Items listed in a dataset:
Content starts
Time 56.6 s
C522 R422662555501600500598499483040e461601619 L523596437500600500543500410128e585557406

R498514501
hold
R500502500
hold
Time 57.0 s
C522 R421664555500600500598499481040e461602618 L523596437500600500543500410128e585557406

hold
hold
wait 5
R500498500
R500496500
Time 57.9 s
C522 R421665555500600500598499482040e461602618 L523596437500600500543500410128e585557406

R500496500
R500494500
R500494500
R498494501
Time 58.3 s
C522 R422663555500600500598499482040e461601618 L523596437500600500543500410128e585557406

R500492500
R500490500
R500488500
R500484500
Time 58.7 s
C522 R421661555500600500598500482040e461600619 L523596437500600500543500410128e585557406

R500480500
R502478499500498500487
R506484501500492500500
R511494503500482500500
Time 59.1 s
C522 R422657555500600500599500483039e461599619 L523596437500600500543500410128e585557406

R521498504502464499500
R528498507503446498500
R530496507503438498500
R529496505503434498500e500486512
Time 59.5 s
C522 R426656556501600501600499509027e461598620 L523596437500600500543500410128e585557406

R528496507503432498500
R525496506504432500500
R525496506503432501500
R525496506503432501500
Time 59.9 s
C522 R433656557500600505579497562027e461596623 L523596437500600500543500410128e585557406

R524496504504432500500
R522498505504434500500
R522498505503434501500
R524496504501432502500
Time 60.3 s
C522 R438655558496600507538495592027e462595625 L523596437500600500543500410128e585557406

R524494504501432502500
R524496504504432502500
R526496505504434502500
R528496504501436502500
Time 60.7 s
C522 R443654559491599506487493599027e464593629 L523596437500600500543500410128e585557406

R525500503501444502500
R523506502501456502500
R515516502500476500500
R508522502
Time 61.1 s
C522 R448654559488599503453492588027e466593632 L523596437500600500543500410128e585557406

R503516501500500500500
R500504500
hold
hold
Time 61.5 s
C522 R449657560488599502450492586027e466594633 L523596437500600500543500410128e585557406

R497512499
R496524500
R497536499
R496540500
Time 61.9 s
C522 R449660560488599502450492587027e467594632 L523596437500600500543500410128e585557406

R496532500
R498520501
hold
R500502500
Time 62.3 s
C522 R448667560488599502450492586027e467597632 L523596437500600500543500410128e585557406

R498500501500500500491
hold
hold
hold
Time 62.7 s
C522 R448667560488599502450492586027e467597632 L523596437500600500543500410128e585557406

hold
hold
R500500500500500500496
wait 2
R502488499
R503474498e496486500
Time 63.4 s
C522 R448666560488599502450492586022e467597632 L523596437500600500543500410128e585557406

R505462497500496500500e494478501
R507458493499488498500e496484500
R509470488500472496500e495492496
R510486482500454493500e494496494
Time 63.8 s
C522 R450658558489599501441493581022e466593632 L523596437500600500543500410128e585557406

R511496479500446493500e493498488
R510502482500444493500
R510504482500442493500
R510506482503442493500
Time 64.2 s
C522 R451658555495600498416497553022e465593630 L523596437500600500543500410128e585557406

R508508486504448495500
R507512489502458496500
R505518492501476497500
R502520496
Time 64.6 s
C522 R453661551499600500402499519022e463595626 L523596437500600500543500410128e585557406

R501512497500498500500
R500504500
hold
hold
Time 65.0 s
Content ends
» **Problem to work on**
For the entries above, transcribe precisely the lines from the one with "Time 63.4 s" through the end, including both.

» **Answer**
Time 63.4 s
C522 R448666560488599502450492586022e467597632 L523596437500600500543500410128e585557406

R505462497500496500500e494478501
R507458493499488498500e496484500
R509470488500472496500e495492496
R510486482500454493500e494496494
Time 63.8 s
C522 R450658558489599501441493581022e466593632 L523596437500600500543500410128e585557406

R511496479500446493500e493498488
R510502482500444493500
R510504482500442493500
R510506482503442493500
Time 64.2 s
C522 R451658555495600498416497553022e465593630 L523596437500600500543500410128e585557406

R508508486504448495500
R507512489502458496500
R505518492501476497500
R502520496
Time 64.6 s
C522 R453661551499600500402499519022e463595626 L523596437500600500543500410128e585557406

R501512497500498500500
R500504500
hold
hold
Time 65.0 s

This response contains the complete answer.